Citomegalovirus Humano (HCMV) es un β-herpesvirus de la familia herpesviridae
perfectamente adaptado al organismo humano, la prevalencia a nivel mundial en países
desarrollado es del 60% y en países en vía de desarrollo es de 94%. Una de las principales
características de este virus es que pueden permanecer en latencia. Por tal motivo se ha decido
estudiar si una infección previa de Citomegalovirus Humano es capaz de modular la
adherencia de Streptococcus pneumoniae en células con infección latente.
Palabras Clave: Citomegalovirus Humano (HCMV), co-infección, Infección latente,
adherencia, Streptococcus pneumoniae.
Introducción
Streptococcus pneumoniae es una bacteria comensal de las vías respiratorias
superiores, con la colonización asintomática de la nasofaringe.
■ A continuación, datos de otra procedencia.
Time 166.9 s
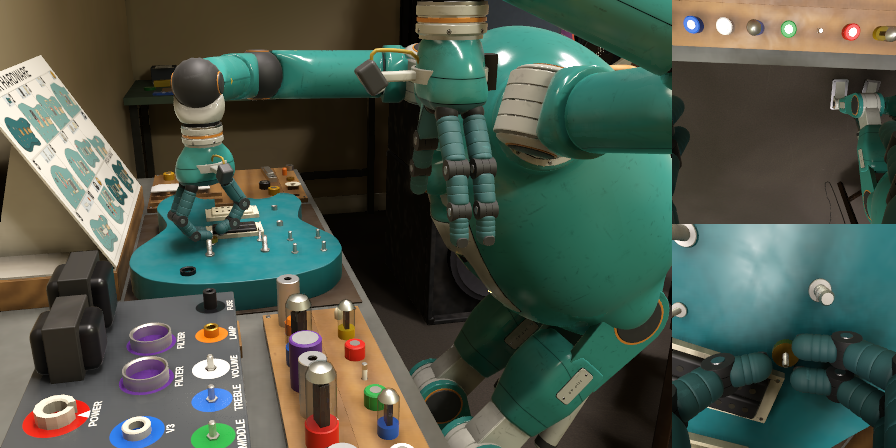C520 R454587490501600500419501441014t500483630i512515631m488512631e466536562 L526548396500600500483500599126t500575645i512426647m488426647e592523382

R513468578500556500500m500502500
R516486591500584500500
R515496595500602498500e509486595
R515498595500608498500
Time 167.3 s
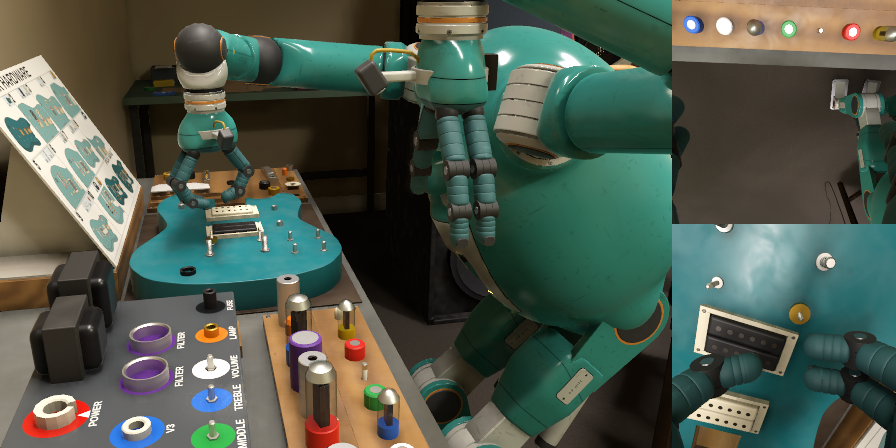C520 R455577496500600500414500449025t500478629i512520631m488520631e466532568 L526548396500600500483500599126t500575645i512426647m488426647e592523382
Para sobrevivir S. pneumoniae
en la población humana ha colonizado las mucosas de las vías respiratorias altas, donde el
neumococo puede propagarse exitosamente a otro hospedero. El éxito del neumococo de
sobrevivir y persistir en la población humana es demostrado por aproximadamente de 1.9 a
5.9 billones de personas que son colonizadas con S. pneumoniae en un tiempo indefinido. A
pesar de la habilidad de neumococo para causar severas enfermedades invasivas a la mayoría
de individuos colonizados que no desarrollan sintomatología clínica (Short, 2015).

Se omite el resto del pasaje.